For more than a decade, many academic programmes in Nigeria’s federal universities and polytechnics have either lost accreditation (de-accredited) or have interim status.

The human resource challenges facing federal universities and polytechnics is occasioned chiefly by the government’s embargo on the employment of staff. This is even as some lecturers and non-academic staff members have retired from service, died, or transferred their service to private and state universities or other sectors that offer better wages.

The last time any recruitment of academic staff on tenure appointment was done in most federal universities, for instance, was more than 15 years ago. These long years of embargo placed on employment in these tertiary institutions have several negative implications for higher education.

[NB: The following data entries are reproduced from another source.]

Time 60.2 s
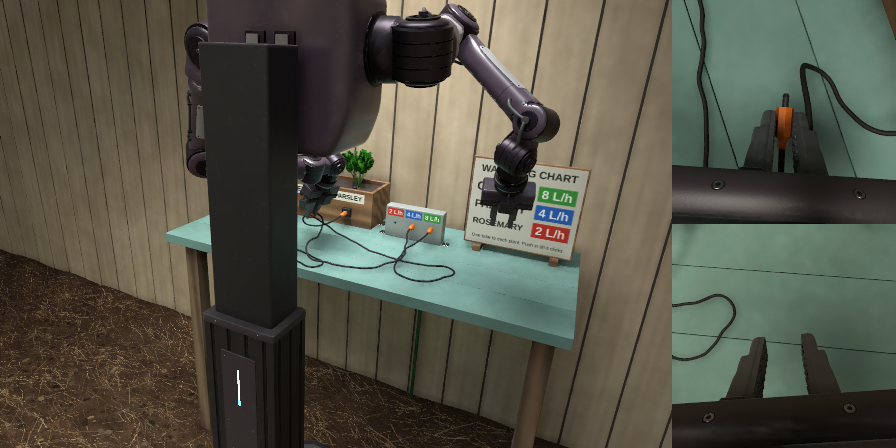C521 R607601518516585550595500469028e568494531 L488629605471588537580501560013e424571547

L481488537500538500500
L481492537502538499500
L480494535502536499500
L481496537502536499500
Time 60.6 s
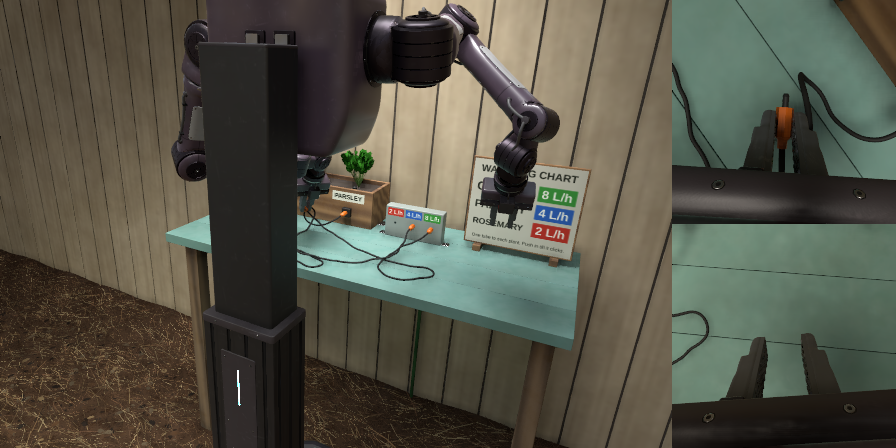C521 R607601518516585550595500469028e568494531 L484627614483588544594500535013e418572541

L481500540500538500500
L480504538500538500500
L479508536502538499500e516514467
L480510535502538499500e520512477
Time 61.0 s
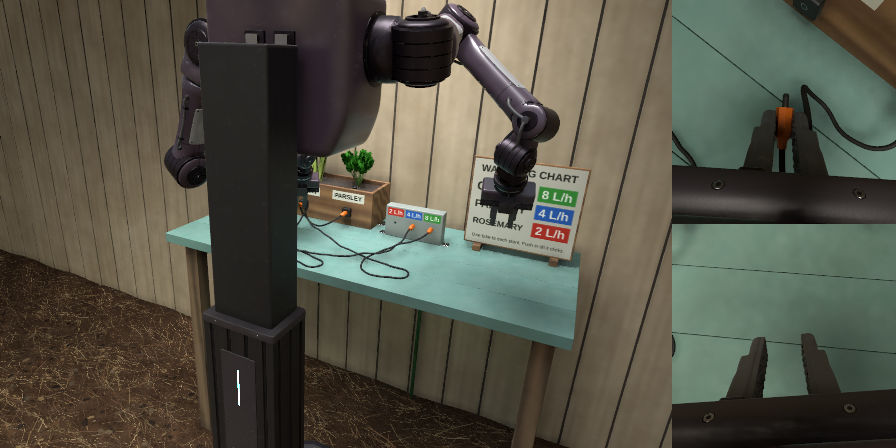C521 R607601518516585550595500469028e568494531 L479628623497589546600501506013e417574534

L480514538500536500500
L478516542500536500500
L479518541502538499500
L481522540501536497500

The vacuum created by the death, retirement or transfer of service by academic staff to other sectors has put the few lecturers left in most programmes under intense pressure. The situation is so bad that some programmes are left with only three lecturers to teach the entire courses across all levels. Also, this has its attendant consequences on the quality of teaching, and by extension, the products of these under-staffed institutions. The few lecturers left in various programmes have also earned promotions to higher ranks; making such programmes to become top-heavy and bottom-light in terms of staff strength. Under this circumstance, academic mentoring would no longer be a factor to reckon with.

Due to a shortage of non-academic personnel, secretaries are posted to serve more than one department in a faculty or college. The efforts by some institutions at recruiting staff on a part-time basis to temporarily fill the manpower vacuum eventually become a burden on their finances due to a lack of adequate budgetary provisions. Even where institutions have the capacity to cope with such, lecturers on part-time appointments are not the most reliable especially in examination duties.

Beyond the under-development of existing academic programmes is a more prejudicial crisis. The employment embargo placed on tertiary institutions has continued to hamper the takeoff of many new academic programmes in various federal universities and polytechnics, including Railway Engineering, Gas Engineering and Mechatronics Engineering, all of which were conceived to fast track the country’s path to development in addition to helping it catch up with the 21st century global trends in knowledge acquisition, application and dissemination.

One irony in this institutional manpower crisis is government’s discriminatory response of granting approval (sometimes on annual basis) to some select MDAs including the Central Bank of Nigeria, the Nigerian National Petroleum Corporation, the Federal Inland Revenue Service, the Nigeria Deposit Insurance Corporation, and other ‘juicy’ agencies while the staff needs of universities and polytechnics are left to suffer the consequences of employment embargo.

It’s a further mockery of the system that a country in dire need of strategic manpower would place long years of employment embargo on polytechnics and universities that produce trained and skilled human resource for the critical sectors of its national economy, yet continues to grant licenses for more tertiary institutions. 

Whenever tertiary institutions are granted waivers to recruit 40 or 50 staff, the directives for employment slots from agencies that granted the approval, including the Office of the Head of Civil Service of the Federation, the Budget Office and the Federal Character Commission, further frustrate efforts of the vice-chancellors and rectors at tackling the human resource gap in their institutions. Where heads of these institutions refuse to oblige the requests, the oversight agencies would initiate needless strings to ensure that the recruitment process suffers setbacks.

The solution to the manpower crisis in universities and polytechnics is beyond the granting of inconsequential waivers. Daily Trust calls on the federal government to immediately lift the embargo on the employment of staff in its tertiary institutions so that the huge vacuum created by the employment embargo would be filled and the future of Nigeria’s higher education saved from further deterioration.